Exactamente así funciona nuestro sistema inmune adaptativo: generando receptores y anticuerpos de forma anticipatoria y azarosa. Este sistema permite estar preparados para responder contra patógenos que no necesariamente hemos conocido a lo largo de la evolución. ¡Es más, puede que ni siquiera existan en nuestro planeta, pero ya tenemos un anticuerpo que reaccionará contra ese patógeno!
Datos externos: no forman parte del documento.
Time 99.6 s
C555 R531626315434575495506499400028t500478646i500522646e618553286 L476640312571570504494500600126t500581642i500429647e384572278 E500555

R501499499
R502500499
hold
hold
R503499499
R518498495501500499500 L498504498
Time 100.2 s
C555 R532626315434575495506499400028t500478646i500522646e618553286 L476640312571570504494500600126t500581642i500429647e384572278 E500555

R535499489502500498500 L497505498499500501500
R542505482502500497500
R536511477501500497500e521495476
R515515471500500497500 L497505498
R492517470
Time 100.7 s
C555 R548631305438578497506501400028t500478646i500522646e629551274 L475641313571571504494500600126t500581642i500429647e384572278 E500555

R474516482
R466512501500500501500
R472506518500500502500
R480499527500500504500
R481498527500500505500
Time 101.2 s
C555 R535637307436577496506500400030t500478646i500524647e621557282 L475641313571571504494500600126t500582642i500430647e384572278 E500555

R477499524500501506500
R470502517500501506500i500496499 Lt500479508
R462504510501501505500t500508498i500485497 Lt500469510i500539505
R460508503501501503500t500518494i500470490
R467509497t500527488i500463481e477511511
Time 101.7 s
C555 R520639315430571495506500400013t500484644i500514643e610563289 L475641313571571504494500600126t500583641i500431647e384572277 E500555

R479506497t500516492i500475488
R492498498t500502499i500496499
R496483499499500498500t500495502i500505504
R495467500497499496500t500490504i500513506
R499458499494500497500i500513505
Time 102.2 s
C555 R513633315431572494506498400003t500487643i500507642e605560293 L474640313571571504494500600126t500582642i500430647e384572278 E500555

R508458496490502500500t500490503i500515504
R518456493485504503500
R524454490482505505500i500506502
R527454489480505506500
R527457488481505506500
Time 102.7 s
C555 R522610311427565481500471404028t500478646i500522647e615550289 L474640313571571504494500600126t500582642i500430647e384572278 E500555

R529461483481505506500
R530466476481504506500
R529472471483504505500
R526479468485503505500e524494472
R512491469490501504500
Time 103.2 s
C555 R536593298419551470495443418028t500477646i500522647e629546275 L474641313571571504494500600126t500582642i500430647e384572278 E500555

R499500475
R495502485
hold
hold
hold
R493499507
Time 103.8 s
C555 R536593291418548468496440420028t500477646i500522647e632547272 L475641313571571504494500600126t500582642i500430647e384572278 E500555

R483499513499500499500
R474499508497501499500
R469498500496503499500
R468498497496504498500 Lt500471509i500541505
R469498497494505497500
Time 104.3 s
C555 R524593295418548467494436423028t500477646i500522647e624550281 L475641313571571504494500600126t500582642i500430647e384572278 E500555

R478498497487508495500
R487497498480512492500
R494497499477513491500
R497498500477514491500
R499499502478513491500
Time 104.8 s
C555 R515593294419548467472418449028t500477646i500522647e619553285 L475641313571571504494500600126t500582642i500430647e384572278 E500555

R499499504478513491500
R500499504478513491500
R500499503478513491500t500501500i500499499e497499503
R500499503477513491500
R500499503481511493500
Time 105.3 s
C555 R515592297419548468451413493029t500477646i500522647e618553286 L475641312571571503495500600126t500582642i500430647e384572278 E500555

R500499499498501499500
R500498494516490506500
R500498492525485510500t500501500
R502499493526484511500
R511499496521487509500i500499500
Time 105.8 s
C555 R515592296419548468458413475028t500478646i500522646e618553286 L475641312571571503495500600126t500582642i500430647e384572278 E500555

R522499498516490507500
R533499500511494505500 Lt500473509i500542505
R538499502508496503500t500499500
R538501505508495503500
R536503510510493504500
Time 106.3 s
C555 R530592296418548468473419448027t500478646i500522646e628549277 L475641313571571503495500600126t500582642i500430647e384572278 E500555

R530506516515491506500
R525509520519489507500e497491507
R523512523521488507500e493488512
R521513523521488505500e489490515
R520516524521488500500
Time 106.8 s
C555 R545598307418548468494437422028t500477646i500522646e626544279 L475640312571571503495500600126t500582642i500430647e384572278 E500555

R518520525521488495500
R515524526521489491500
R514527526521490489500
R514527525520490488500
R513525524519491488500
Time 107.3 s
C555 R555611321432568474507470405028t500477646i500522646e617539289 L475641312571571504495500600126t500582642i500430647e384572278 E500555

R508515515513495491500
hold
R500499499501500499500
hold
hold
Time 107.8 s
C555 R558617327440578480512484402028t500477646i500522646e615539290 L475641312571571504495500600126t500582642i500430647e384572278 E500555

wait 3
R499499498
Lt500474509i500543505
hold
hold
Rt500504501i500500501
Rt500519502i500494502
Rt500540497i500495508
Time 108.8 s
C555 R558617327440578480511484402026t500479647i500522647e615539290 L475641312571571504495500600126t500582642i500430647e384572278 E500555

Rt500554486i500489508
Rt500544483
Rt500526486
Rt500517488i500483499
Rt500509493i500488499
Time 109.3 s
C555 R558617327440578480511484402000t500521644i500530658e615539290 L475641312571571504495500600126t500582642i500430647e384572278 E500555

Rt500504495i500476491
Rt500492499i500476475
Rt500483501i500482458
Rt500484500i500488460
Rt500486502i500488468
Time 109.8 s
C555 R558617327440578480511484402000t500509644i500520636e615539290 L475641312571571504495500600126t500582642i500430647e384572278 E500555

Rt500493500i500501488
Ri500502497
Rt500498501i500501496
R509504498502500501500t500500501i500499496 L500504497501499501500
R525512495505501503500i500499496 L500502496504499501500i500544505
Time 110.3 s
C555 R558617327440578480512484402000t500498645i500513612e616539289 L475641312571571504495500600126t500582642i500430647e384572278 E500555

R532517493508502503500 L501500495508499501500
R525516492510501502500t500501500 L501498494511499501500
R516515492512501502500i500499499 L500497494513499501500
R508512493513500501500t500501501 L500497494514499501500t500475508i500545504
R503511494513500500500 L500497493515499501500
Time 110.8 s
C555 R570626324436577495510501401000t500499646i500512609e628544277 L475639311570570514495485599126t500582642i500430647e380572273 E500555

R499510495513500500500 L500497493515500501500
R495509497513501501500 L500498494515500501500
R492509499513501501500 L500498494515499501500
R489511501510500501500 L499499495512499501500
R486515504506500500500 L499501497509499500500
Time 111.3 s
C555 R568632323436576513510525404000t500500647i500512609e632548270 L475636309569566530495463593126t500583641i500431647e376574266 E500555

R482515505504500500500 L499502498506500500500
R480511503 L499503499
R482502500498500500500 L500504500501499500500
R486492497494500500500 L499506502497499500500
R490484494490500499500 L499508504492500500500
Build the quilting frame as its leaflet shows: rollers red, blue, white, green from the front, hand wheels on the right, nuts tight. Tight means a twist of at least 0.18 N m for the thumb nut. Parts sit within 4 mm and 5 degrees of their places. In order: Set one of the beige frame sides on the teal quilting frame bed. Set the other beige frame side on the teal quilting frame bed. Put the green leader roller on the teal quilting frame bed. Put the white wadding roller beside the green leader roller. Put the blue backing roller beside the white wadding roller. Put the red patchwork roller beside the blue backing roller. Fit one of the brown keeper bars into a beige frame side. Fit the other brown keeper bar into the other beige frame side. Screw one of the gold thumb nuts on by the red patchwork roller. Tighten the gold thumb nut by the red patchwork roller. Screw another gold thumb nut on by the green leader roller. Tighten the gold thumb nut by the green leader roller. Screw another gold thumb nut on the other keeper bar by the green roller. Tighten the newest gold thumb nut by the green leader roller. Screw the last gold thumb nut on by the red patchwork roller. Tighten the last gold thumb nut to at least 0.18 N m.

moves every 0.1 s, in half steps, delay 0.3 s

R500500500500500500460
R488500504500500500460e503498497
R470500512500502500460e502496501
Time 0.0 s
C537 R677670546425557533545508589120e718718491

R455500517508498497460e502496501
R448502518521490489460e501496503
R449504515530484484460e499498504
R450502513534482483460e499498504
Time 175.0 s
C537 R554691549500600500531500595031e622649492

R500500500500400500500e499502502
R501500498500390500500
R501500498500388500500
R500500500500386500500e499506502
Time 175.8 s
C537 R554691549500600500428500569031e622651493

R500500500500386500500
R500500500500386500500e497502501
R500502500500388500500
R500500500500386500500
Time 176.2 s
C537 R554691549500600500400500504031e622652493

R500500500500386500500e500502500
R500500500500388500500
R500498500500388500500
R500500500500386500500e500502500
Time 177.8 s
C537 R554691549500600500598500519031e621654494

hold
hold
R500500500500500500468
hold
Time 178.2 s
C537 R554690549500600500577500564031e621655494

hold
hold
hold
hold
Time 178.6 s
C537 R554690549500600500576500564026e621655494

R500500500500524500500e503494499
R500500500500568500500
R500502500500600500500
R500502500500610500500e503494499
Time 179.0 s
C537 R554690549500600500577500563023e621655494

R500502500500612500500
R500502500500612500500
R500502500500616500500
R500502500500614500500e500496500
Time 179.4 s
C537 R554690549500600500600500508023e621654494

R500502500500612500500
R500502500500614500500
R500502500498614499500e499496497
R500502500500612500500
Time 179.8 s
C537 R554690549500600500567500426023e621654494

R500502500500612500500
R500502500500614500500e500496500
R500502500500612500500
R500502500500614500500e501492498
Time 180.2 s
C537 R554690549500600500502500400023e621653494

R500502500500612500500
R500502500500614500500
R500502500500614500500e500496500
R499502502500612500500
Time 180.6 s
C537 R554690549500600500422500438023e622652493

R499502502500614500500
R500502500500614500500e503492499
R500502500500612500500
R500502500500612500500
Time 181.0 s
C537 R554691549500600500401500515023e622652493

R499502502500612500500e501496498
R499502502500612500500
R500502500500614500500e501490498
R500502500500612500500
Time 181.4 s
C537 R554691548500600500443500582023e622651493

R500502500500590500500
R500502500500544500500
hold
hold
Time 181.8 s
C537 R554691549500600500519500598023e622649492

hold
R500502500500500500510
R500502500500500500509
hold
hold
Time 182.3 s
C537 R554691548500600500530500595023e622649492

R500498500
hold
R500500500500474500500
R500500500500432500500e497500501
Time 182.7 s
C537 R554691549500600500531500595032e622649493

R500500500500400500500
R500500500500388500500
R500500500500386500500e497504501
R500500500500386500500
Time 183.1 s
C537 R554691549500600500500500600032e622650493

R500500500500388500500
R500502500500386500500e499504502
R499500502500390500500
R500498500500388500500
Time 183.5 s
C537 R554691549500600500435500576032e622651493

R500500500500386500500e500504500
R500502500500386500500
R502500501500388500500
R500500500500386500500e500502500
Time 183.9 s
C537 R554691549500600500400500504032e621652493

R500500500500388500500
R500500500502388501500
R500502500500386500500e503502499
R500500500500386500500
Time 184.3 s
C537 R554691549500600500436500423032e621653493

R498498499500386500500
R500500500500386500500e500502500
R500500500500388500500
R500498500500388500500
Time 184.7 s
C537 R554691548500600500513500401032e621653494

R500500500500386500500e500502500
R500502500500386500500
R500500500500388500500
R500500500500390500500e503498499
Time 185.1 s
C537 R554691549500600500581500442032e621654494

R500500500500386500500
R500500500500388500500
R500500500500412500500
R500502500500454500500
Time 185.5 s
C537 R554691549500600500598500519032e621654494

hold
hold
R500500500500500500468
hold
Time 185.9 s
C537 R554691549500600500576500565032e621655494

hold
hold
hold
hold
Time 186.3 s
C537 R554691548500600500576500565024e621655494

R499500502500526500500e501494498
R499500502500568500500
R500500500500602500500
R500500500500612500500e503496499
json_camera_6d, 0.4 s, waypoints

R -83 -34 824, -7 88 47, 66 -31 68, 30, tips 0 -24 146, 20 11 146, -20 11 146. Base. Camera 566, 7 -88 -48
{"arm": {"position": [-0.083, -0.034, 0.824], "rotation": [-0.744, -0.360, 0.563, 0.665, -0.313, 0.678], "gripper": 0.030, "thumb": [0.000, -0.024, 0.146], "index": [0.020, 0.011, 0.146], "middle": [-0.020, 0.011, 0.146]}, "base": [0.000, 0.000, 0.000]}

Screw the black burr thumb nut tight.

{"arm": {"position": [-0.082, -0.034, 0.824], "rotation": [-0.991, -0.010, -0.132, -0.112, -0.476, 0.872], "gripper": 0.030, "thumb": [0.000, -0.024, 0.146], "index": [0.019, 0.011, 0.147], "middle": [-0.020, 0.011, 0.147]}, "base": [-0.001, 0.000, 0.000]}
Como se podrán imaginar, es un mecanismo muy costoso, pues muchas veces los linfocitos generados nunca se llegan a usar y algunas de las combinaciones ni siquiera generarán anticuerpos funcionales (como las monstruosas llaves generadas por el loco cerrajero). Pero gracias a este mecanismo, las especies que contamos con sistema inmune adaptativo, podemos tener vidas más largas y montar respuestas inmunes efectivas contra patógenos como los virus, los cuales mutan y evolucionan rápidamente, pues antes de que estos evolucionen, ¡ya tenemos un anticuerpo que podrá detectarlos y bloquearlos!
Listo para la batalla
Cerré todos los libros y salí a caminar por Ciudad Universitaria. La confianza en mi sistema inmune quedaba restaurada. Ahora sabía que dentro de mí cuento con un repertorio casi tan grande como el imaginado por Borges en su biblioteca de Babel (ese producido por la combinación de las letras del alfabeto). Un repertorio de anticuerpos capaz de defenderme de patógenos que ni siquiera he conocido. ¡Adelante, microbios del espacio estelar, en la Tierra uno de mis anticuerpos los espera para la batalla!